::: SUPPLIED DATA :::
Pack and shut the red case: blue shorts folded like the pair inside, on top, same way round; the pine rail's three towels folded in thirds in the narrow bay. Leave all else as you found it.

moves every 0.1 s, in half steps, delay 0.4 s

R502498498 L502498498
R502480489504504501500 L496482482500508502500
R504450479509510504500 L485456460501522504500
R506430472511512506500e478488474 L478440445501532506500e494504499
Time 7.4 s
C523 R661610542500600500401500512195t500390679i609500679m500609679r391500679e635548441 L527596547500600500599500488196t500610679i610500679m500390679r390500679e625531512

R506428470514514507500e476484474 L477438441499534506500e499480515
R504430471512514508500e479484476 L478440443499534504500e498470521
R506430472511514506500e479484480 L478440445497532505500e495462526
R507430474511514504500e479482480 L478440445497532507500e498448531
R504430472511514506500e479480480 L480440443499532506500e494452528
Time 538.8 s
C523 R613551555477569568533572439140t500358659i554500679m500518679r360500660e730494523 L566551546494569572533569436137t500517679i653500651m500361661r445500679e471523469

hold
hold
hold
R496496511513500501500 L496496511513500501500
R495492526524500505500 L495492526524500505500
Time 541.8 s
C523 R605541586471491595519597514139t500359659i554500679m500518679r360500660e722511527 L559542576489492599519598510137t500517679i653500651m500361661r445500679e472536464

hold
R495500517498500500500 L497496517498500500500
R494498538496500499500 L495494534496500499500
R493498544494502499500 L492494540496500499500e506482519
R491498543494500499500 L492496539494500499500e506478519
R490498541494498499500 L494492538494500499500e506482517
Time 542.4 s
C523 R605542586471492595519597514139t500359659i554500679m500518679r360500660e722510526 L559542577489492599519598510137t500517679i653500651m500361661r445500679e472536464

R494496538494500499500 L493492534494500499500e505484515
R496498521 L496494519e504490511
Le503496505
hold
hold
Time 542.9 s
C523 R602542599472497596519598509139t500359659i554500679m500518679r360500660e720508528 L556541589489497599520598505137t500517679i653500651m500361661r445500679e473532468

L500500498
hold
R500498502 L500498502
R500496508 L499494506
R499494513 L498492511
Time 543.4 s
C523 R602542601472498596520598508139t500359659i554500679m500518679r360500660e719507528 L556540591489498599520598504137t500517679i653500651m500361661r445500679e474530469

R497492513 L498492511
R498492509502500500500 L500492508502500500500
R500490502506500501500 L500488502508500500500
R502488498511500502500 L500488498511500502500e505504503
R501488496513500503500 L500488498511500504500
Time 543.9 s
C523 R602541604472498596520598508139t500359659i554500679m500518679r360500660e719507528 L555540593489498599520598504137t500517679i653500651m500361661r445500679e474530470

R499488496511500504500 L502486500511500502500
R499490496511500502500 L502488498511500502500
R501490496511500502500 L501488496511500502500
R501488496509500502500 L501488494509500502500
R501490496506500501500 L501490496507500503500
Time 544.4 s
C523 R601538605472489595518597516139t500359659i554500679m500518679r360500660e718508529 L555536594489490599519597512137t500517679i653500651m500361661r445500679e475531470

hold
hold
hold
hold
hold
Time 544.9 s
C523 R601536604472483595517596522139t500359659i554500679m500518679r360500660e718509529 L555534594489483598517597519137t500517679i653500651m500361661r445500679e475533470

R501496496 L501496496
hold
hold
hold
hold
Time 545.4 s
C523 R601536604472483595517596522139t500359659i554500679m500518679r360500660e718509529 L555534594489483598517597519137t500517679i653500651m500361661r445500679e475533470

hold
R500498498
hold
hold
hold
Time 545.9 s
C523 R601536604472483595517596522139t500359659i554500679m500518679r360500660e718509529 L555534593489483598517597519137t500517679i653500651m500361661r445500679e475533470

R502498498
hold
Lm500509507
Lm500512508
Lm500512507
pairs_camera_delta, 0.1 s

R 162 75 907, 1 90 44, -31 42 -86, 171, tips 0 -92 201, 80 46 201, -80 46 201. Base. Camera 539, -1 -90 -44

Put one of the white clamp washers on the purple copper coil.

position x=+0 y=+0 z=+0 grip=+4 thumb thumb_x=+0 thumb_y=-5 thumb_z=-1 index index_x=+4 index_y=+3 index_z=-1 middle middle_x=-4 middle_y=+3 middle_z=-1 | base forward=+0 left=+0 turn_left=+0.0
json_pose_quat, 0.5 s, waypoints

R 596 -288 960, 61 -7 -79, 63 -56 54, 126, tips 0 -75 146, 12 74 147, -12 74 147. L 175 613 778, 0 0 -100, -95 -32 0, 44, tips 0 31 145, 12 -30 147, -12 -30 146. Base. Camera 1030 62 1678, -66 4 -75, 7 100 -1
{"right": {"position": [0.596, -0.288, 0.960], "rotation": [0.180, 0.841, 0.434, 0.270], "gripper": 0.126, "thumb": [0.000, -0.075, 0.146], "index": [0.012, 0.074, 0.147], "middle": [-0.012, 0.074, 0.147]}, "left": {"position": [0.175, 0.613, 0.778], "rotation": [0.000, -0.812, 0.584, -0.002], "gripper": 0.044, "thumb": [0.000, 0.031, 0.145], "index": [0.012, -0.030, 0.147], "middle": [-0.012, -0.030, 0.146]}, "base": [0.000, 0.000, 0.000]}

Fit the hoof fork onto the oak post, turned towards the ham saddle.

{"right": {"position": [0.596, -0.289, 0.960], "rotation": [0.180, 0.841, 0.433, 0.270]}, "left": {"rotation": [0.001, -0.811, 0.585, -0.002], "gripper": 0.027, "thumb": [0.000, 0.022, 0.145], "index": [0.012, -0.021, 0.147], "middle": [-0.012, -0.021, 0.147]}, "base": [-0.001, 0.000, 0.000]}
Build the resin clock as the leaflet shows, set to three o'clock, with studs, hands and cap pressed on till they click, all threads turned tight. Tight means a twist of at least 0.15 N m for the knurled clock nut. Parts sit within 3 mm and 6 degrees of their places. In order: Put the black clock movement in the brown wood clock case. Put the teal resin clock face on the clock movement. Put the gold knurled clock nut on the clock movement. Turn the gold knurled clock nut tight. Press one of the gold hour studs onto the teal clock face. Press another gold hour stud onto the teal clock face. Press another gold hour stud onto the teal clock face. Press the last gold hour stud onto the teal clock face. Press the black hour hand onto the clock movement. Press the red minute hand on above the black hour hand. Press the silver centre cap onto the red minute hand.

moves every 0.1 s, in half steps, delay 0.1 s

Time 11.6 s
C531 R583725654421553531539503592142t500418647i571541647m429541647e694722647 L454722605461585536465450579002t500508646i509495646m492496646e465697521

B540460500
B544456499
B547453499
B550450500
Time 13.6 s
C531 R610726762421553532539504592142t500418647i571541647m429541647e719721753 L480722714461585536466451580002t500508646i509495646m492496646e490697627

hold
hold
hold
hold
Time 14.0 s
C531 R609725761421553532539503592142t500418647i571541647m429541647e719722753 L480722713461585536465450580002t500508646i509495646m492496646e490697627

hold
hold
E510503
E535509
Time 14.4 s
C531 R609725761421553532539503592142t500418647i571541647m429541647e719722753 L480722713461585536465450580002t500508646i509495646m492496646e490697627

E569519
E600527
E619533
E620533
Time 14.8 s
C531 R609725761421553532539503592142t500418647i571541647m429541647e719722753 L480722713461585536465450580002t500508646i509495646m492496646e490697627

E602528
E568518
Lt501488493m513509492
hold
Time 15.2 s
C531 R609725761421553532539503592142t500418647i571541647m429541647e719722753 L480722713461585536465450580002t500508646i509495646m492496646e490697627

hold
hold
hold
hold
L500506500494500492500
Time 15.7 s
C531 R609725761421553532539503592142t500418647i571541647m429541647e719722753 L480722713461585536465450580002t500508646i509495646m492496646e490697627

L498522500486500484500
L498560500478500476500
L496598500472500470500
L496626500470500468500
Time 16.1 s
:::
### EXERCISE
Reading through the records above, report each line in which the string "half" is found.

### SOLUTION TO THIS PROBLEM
moves every 0.1 s, in half steps, delay 0.4 s
moves every 0.1 s, in half steps, delay 0.1 s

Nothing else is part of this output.